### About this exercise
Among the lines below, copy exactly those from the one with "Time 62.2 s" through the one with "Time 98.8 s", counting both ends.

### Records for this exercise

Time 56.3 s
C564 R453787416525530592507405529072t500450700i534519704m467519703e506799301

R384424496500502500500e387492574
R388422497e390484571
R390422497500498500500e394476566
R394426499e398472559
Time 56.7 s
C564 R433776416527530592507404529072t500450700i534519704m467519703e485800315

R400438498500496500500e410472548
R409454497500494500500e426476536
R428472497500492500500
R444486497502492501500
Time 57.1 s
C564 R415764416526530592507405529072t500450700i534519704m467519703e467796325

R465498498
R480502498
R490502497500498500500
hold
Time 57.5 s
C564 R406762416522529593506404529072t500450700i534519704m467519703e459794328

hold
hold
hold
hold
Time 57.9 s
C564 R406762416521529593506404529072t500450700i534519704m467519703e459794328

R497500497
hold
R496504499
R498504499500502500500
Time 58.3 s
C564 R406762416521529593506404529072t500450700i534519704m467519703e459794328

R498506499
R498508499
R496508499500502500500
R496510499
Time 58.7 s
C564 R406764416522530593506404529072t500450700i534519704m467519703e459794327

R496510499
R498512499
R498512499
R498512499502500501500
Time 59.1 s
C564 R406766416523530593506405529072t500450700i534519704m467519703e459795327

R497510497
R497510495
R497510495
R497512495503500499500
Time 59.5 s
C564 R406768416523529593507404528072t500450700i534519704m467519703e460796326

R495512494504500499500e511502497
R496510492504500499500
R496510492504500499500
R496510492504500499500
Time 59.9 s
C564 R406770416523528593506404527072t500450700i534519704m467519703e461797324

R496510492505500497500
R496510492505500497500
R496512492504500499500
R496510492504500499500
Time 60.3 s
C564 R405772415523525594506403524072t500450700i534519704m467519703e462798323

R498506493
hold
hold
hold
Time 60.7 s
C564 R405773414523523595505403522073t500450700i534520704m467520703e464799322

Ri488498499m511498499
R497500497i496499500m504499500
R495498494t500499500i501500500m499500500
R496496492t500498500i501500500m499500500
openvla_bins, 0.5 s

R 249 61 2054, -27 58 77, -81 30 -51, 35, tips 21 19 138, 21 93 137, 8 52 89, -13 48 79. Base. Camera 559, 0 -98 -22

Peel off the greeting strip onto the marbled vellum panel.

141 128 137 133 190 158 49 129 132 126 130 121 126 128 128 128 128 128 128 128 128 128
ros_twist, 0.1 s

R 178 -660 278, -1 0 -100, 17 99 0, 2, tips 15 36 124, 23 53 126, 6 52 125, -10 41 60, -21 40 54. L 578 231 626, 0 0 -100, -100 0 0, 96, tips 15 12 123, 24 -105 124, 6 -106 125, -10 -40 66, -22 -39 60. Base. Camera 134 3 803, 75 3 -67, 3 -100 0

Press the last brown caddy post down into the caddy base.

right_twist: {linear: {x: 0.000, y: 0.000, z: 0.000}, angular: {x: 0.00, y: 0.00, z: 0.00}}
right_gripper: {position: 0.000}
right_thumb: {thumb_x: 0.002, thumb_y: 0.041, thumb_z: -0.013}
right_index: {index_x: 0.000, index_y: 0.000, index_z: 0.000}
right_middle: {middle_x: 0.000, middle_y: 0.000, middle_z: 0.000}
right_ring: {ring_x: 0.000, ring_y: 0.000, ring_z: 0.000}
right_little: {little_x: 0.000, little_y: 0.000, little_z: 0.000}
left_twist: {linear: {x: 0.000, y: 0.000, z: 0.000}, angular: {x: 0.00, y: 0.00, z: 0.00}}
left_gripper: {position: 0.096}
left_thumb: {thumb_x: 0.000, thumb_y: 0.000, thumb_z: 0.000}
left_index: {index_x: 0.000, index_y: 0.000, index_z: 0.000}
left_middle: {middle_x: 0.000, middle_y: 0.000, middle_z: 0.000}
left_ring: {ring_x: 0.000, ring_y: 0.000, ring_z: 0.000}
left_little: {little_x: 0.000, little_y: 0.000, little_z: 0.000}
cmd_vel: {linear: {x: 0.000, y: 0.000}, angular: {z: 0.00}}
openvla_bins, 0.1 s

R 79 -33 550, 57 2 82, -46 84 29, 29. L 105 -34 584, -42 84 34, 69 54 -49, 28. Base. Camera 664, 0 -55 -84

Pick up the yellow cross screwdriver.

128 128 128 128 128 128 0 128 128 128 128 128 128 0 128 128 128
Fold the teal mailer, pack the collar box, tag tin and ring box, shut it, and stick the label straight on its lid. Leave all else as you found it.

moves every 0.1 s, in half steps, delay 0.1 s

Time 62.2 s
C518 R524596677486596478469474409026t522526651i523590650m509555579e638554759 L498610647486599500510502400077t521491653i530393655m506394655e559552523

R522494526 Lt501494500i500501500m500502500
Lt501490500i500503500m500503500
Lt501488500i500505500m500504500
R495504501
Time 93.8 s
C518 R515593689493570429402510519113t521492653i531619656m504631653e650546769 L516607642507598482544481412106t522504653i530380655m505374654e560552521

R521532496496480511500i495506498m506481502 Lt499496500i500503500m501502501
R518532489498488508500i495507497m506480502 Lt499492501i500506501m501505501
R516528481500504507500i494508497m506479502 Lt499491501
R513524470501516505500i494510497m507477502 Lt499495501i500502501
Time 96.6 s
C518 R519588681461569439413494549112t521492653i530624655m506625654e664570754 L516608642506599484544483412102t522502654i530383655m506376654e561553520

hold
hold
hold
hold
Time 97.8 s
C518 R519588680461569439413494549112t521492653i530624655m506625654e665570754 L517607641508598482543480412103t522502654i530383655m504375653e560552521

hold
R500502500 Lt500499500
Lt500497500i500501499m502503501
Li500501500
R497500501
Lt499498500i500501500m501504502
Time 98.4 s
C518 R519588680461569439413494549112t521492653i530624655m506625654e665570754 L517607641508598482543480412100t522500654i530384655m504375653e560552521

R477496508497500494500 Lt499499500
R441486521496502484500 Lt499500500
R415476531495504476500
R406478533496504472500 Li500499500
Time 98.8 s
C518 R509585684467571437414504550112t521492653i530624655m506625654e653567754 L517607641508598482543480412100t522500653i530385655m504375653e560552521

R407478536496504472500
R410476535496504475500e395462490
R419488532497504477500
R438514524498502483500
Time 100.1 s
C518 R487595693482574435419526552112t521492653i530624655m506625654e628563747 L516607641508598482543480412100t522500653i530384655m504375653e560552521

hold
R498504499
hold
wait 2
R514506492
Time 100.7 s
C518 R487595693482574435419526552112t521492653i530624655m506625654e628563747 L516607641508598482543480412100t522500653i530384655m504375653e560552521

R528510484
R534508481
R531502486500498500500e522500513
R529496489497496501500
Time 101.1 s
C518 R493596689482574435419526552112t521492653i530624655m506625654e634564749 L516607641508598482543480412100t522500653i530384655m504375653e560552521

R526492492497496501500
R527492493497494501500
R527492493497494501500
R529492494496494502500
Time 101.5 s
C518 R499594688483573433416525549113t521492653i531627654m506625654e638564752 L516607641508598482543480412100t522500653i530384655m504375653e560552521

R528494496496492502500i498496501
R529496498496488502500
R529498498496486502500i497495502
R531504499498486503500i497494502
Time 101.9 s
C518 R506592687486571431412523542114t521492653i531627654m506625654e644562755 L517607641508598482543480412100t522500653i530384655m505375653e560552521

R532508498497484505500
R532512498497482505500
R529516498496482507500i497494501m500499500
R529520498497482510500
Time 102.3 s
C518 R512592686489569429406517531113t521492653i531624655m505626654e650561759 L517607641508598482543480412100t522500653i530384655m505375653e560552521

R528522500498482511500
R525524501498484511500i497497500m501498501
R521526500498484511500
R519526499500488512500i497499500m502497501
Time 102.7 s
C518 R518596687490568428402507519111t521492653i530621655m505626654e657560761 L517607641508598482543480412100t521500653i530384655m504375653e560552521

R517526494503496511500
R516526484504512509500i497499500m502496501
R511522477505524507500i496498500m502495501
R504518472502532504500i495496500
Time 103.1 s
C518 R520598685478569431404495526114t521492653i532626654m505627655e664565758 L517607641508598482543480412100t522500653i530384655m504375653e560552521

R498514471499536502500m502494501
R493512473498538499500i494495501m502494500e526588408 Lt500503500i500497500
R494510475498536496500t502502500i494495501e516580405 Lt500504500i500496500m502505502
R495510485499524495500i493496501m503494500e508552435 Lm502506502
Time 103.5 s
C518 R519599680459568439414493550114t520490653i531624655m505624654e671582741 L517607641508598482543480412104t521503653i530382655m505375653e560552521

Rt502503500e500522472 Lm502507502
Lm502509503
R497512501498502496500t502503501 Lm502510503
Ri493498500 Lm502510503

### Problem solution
Time 62.2 s
C518 R524596677486596478469474409026t522526651i523590650m509555579e638554759 L498610647486599500510502400077t521491653i530393655m506394655e559552523

R522494526 Lt501494500i500501500m500502500
Lt501490500i500503500m500503500
Lt501488500i500505500m500504500
R495504501
Time 93.8 s
C518 R515593689493570429402510519113t521492653i531619656m504631653e650546769 L516607642507598482544481412106t522504653i530380655m505374654e560552521

R521532496496480511500i495506498m506481502 Lt499496500i500503500m501502501
R518532489498488508500i495507497m506480502 Lt499492501i500506501m501505501
R516528481500504507500i494508497m506479502 Lt499491501
R513524470501516505500i494510497m507477502 Lt499495501i500502501
Time 96.6 s
C518 R519588681461569439413494549112t521492653i530624655m506625654e664570754 L516608642506599484544483412102t522502654i530383655m506376654e561553520

hold
hold
hold
hold
Time 97.8 s
C518 R519588680461569439413494549112t521492653i530624655m506625654e665570754 L517607641508598482543480412103t522502654i530383655m504375653e560552521

hold
R500502500 Lt500499500
Lt500497500i500501499m502503501
Li500501500
R497500501
Lt499498500i500501500m501504502
Time 98.4 s
C518 R519588680461569439413494549112t521492653i530624655m506625654e665570754 L517607641508598482543480412100t522500654i530384655m504375653e560552521

R477496508497500494500 Lt499499500
R441486521496502484500 Lt499500500
R415476531495504476500
R406478533496504472500 Li500499500
Time 98.8 s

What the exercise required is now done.